Methodology used for preparing Stable Emulsion
Coffee solutions have been prepared by using 2g of instant coffee powder dissolved in 50 mL of Millipore water, along with different concentrations of surfactants (Tween 80: 0.2 g/L.). These solutions were stirred for 2 minutes with a magnetic stirrer at 750 rpm for proper mixing, followed by homogenization for 3 minutes at 18,000 rpm. The addition of surfactants lowered the surface tension of the coffee solution. According to the study, the foam was stable up to 20 minutes while using sucrose stearate and Quillaja saponin as surfactant. Similarly, the foam was stable up to 10 minutes while using tween 80 as surfactant. This might be due to the micelle aggregation, which has aided in the stabilization of foam at the air-water interface, caused by the adsorption of surface-active molecules found in surfactants.
Conclusion
Currently, consumers prefer beverages that foam quickly or consistently. There has recently been a rise in the use of ready-to-use powder that can be quickly reconstituted with water to make high-foaming drinks in the beverage sector. These foamed beverages appeal to customers more than non-aerated beverages do. For the production of instant foamy soluble beverages like coffee, tea, milkshakes or chocolate drinks, a variety of techniques have been utilized, such as spray drying, freeze drying, mixing, agitation, etc. The creation of such foamed beverages makes extensive use of creamers, foaming agents, stabilizers, gums and several other ingredients [67–73]. Creamers are frequently employed as a quick fix to maintain long-lasting foam in beverages. To improve the stability of drinks, emulsifiers, proteins or surface-active ingredients are added. Overall, this study has shown that the formation of self-assembly of surface-active components in coffee is strongly influenced by the surfactant used for the stabilization of foam structure. Among these surfactants, coffee containing sucrose stearate showed the highest bubble count (320±7 at 40 s), with a minimum coalescence rate (0.012±0.005 μm/s).
References:
1. Deotale, S. M., Dutta, S., Moses, J. A., & Anandharamakrishnan, C. (2021). Comparative study of stabilization of coffee bubbles at the air-water interface through different surfactants. Applied Food Research, 1(2), 100012.

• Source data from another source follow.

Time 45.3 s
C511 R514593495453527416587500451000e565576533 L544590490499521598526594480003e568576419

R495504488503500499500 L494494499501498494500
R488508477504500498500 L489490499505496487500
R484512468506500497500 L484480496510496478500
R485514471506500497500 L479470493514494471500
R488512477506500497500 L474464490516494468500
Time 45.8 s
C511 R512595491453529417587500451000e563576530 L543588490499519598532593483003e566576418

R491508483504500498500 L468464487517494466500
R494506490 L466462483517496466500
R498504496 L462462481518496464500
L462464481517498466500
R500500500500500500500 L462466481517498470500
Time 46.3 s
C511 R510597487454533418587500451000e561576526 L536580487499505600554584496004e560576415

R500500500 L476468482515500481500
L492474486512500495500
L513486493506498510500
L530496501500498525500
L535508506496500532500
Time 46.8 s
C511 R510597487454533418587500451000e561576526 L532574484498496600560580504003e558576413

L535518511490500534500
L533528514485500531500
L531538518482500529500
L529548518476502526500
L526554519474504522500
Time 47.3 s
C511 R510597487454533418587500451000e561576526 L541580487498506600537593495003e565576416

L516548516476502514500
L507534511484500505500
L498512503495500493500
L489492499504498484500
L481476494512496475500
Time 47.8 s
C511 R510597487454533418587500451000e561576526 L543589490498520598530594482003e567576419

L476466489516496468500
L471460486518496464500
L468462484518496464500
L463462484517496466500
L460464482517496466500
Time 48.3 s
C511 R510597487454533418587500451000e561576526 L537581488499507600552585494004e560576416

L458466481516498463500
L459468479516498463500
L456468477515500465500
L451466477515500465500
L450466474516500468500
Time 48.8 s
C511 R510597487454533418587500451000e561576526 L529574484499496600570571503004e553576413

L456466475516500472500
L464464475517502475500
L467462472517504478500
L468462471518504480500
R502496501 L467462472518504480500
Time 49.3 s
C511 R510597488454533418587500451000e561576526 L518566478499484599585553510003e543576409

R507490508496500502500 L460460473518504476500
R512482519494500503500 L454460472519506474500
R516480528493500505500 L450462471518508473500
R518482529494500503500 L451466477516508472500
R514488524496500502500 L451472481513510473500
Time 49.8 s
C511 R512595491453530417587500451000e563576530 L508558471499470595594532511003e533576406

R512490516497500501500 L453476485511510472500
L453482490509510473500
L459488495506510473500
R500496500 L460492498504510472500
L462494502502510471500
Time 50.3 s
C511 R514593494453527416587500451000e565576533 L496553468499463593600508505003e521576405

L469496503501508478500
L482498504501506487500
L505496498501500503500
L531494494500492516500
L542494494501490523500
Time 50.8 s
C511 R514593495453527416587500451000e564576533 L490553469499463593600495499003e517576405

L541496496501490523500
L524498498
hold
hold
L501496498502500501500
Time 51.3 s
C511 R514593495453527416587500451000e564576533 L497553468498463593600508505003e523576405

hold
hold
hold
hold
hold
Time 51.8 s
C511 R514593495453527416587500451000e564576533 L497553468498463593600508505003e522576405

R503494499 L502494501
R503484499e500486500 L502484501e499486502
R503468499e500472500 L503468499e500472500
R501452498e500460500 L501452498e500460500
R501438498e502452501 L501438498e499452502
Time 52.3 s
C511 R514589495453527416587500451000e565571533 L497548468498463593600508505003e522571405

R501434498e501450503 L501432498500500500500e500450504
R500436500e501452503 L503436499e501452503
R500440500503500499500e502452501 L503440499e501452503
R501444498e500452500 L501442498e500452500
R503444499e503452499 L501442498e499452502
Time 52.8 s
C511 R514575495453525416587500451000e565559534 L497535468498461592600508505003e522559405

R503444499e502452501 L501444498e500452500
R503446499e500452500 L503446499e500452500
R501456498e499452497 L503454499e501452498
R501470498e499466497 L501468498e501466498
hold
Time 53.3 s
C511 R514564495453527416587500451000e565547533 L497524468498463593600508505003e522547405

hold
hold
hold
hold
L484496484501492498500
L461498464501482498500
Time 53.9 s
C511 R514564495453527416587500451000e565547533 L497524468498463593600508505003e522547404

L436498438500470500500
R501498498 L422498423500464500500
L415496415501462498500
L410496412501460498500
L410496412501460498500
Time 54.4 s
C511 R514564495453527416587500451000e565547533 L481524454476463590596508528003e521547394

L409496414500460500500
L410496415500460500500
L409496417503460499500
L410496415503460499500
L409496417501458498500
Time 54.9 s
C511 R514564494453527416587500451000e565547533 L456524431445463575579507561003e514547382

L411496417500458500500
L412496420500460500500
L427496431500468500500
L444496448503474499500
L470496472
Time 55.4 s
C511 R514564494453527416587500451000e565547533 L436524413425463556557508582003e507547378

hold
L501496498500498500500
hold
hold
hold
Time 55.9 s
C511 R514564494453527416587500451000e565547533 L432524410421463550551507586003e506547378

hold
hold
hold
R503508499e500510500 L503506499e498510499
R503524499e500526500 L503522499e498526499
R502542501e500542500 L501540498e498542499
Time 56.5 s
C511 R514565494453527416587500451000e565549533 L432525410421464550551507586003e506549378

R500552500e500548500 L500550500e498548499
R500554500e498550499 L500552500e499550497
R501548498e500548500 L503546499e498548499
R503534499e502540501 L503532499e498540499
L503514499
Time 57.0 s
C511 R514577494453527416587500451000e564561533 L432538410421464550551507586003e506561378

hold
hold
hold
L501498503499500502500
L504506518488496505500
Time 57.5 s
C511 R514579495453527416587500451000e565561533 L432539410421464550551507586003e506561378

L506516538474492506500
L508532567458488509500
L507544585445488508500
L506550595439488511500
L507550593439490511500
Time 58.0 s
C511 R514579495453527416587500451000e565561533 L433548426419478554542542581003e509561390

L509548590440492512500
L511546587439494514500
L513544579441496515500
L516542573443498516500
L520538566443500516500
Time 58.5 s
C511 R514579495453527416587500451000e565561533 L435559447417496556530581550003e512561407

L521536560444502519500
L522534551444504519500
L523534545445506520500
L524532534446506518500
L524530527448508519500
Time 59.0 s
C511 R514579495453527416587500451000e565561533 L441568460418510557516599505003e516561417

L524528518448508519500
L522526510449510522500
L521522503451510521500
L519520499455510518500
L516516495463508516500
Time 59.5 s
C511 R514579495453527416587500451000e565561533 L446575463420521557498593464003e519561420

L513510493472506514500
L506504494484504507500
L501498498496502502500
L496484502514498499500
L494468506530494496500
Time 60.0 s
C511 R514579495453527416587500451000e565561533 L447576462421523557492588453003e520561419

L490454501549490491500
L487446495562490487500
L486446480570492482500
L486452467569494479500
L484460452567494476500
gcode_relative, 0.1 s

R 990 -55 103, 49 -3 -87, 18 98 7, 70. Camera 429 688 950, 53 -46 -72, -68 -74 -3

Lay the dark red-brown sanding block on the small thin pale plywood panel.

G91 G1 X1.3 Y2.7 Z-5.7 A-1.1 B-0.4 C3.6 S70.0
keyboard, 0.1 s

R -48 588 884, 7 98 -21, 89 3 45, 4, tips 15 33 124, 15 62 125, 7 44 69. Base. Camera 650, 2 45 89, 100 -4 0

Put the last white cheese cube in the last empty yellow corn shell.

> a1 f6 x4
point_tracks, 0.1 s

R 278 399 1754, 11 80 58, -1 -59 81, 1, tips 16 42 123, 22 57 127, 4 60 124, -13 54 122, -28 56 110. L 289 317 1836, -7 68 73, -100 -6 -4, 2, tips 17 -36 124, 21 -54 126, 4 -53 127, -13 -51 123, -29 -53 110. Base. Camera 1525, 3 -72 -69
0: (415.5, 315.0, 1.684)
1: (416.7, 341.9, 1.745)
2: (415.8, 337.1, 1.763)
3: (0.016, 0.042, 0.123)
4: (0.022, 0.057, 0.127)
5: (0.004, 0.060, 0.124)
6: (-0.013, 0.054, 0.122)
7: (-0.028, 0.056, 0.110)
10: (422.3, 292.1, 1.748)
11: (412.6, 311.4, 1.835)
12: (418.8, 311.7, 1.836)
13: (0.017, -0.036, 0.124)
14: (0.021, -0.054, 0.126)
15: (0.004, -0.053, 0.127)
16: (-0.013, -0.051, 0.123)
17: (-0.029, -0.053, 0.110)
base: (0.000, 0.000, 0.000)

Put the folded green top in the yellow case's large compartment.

2. Deotale, S. M., Dutta, S., Moses, J. A., & Anandharamakrishnan, C. (2023). Foaming and defoaming–concepts and their significance in food and allied industries: a review. Discover Chemical Engineering, 3(1), 9.
3. Ho, T. M., Tanzil, A., Bhandari, B. R., & Bansal, N. (2023). Effect of Surfactant Type on Foaming Properties of Milk. Food and Bioprocess Technology, 1-13.
4. Hummel, D., Atamer, Z., & Hinrichs, J. (2022). New methodology for controlled testing of foaming properties of protein suspensions. International Dairy Journal, 128, 105322.
5. Ishwarya, S. P., & Nisha, P. (2022). Insights into the composition, structure-function relationship, and molecular organization of surfactants from spent coffee grounds. Food Hydrocolloids, 124, 107204.
6. Janssen, F., Monterde, V., & Wouters, A. G. (2023). Relevance of the air–water interfacial and foaming properties of (modified) wheat proteins for food systems. Comprehensive Reviews in Food Science and Food Safety, 22(3), 1517-1554.
7. Pugh, R. J., Hamlett, C. A. E., & Fairhurst, D. J. (2023). A short overview of bubble in foods and chocolate containing bubbles. Advances in Colloid and Interface Science, 102835.